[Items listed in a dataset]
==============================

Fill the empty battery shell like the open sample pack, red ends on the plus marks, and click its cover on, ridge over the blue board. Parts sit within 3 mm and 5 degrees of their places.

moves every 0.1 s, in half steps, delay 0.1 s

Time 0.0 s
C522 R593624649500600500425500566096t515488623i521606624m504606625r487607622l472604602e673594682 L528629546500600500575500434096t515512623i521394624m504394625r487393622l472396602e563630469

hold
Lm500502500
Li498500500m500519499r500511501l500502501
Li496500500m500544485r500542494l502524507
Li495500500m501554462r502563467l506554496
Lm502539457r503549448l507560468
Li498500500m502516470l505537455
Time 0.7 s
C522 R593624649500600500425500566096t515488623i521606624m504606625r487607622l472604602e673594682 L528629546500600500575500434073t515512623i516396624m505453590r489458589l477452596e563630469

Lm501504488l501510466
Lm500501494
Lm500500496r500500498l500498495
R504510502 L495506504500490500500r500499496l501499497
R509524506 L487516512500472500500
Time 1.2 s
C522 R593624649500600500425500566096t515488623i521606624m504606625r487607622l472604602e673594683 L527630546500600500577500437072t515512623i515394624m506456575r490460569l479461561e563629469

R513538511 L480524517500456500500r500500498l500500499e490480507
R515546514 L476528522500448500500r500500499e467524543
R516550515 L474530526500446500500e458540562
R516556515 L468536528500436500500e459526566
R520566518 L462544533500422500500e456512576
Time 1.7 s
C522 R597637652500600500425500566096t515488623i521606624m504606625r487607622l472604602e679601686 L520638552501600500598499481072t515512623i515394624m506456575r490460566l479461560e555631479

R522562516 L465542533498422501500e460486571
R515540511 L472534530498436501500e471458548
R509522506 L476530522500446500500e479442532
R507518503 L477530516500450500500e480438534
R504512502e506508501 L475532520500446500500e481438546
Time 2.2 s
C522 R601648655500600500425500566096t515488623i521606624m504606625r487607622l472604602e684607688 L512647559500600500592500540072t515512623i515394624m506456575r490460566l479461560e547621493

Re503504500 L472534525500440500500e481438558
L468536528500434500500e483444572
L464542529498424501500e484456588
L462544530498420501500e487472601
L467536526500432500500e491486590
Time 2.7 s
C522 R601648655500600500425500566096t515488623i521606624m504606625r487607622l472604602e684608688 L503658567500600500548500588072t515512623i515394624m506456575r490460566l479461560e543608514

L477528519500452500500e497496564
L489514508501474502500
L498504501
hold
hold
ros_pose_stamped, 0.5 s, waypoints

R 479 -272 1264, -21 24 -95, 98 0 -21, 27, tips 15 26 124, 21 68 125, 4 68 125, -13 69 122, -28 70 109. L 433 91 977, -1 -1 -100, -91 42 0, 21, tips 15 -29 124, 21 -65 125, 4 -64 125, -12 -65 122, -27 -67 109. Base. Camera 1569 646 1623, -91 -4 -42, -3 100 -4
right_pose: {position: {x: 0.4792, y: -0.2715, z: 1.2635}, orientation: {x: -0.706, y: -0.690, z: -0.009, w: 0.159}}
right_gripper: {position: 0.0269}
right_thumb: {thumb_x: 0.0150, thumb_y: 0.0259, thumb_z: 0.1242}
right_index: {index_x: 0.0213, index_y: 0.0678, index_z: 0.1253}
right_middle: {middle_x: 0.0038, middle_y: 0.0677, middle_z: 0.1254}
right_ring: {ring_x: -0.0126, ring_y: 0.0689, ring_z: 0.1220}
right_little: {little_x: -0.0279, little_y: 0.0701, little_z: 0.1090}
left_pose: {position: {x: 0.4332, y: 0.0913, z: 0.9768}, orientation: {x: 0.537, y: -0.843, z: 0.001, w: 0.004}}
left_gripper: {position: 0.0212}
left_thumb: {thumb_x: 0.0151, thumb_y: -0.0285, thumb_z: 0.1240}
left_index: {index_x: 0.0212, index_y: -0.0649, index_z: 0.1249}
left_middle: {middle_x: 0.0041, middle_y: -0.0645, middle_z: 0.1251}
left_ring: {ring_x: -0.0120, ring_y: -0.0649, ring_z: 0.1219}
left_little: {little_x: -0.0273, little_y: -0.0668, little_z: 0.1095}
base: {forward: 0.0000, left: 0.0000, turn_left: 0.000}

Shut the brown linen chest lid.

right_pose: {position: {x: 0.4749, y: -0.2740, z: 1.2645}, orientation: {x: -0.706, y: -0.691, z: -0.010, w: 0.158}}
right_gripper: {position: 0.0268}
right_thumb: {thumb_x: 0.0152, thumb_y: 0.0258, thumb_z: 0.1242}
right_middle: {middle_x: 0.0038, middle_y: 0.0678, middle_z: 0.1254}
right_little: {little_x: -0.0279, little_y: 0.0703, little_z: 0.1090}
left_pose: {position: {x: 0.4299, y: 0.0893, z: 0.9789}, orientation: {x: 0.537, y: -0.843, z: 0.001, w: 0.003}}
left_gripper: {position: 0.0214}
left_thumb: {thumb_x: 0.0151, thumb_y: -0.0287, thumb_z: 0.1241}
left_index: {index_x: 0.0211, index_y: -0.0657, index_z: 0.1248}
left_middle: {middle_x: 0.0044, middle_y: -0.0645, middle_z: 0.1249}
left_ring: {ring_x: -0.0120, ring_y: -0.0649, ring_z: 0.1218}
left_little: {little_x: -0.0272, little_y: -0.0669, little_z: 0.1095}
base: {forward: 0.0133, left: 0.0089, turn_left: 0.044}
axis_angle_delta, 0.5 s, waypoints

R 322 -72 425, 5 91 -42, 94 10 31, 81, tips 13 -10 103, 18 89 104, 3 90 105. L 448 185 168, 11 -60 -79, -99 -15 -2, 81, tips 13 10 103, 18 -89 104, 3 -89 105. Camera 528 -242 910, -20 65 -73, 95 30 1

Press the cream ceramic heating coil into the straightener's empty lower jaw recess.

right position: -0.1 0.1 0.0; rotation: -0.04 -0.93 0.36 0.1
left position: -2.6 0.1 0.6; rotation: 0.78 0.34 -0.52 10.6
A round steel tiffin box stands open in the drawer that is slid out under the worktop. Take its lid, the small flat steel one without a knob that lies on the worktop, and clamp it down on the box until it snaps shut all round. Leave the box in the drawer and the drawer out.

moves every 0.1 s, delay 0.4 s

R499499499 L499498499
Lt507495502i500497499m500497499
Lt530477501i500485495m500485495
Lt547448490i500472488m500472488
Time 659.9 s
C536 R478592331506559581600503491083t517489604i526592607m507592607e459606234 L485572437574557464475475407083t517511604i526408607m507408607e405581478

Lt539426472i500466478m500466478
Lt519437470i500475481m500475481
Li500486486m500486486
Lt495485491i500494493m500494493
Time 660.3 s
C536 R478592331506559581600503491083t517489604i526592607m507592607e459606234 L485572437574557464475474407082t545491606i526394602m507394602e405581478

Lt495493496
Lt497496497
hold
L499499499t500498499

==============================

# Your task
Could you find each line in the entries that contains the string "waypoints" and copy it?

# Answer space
ros_pose_stamped, 0.5 s, waypoints
axis_angle_delta, 0.5 s, waypoints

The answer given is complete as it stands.